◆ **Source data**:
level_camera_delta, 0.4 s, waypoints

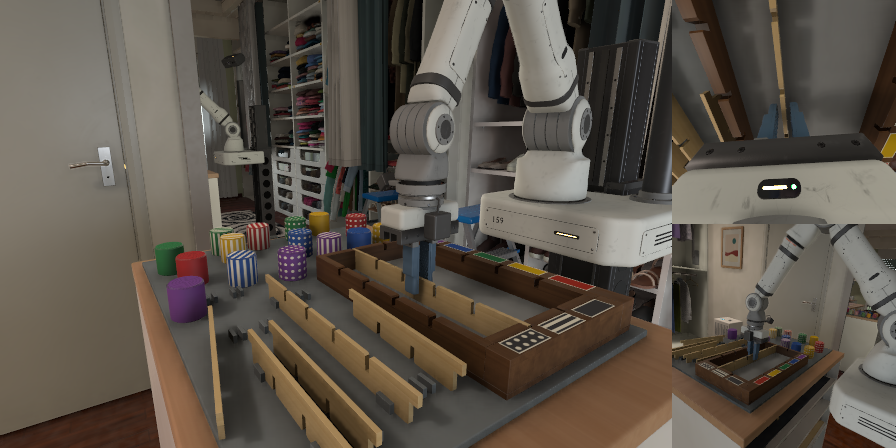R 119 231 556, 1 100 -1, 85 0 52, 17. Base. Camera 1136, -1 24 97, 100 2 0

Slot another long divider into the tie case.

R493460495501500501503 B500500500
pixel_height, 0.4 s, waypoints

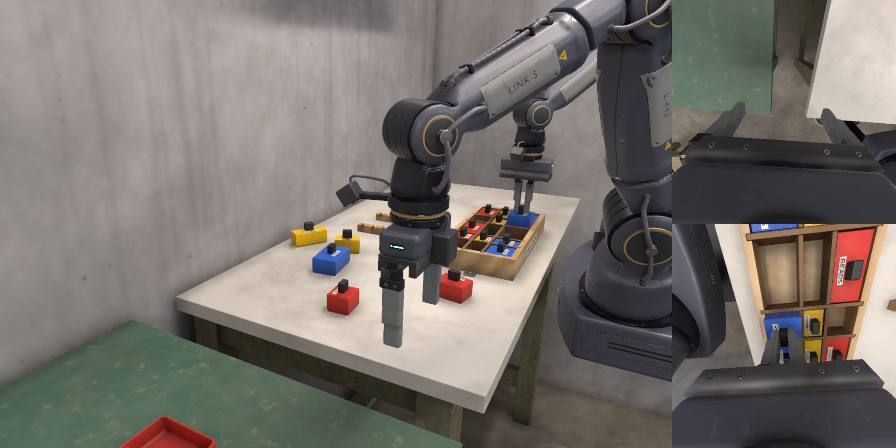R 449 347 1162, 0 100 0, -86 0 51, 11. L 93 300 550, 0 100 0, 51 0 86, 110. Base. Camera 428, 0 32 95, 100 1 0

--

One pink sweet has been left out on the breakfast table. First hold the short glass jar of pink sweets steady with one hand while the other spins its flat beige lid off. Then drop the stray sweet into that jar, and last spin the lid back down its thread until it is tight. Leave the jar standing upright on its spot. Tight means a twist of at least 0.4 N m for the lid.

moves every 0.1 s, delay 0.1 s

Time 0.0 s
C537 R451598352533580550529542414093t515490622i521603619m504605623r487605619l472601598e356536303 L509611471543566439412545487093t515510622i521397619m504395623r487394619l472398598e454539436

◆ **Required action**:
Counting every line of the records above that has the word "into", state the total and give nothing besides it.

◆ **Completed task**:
2